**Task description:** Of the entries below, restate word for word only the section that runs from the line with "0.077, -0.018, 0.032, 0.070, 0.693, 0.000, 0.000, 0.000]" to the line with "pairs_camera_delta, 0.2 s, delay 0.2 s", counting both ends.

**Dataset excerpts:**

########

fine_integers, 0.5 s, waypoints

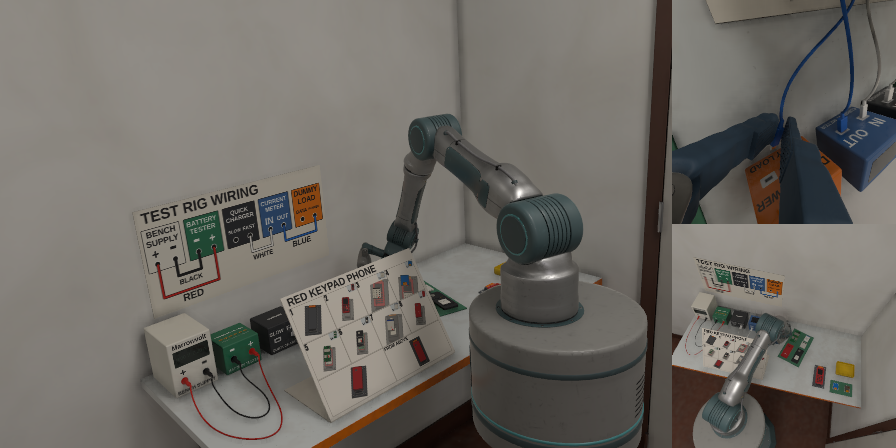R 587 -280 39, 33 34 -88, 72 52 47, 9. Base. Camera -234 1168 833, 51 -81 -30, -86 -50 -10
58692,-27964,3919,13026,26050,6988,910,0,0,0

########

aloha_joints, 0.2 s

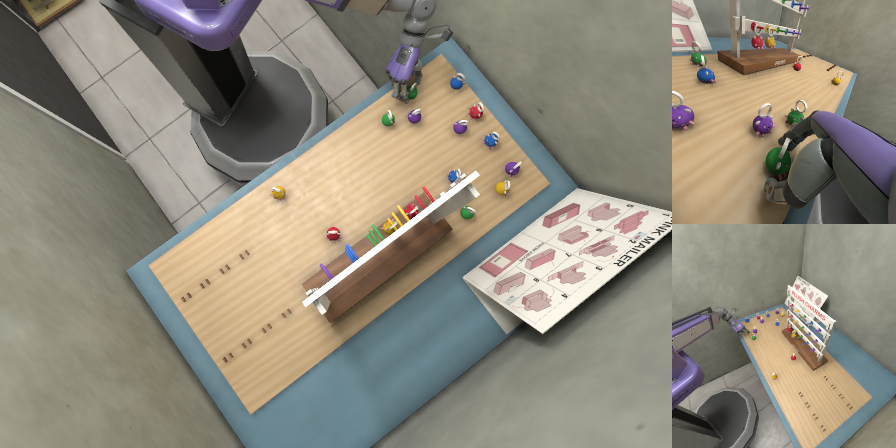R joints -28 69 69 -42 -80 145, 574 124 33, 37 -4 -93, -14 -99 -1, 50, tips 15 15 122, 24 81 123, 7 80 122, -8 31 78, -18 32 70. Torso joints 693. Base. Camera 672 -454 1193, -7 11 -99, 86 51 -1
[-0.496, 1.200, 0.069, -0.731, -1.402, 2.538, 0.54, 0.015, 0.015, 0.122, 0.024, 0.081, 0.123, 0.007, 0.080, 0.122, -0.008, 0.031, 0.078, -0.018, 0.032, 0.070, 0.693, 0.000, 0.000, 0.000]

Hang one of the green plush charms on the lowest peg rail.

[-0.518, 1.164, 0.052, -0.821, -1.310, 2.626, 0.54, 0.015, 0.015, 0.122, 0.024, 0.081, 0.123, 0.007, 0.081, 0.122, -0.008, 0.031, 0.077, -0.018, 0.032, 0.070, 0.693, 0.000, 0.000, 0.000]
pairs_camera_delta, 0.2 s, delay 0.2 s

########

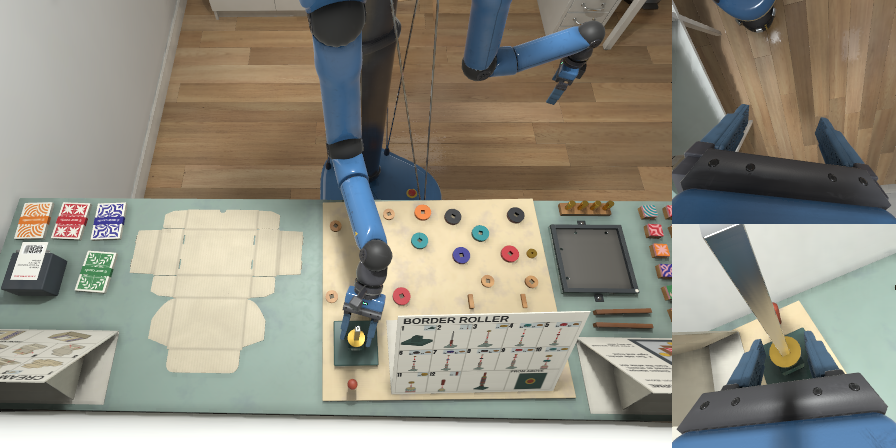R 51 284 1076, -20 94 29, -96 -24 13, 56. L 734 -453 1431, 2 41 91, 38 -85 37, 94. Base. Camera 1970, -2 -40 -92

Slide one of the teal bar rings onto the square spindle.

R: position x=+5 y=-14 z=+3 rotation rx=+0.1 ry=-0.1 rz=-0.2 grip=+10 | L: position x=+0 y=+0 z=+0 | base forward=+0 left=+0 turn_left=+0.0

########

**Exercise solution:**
[-0.518, 1.164, 0.052, -0.821, -1.310, 2.626, 0.54, 0.015, 0.015, 0.122, 0.024, 0.081, 0.123, 0.007, 0.081, 0.122, -0.008, 0.031, 0.077, -0.018, 0.032, 0.070, 0.693, 0.000, 0.000, 0.000]
pairs_camera_delta, 0.2 s, delay 0.2 s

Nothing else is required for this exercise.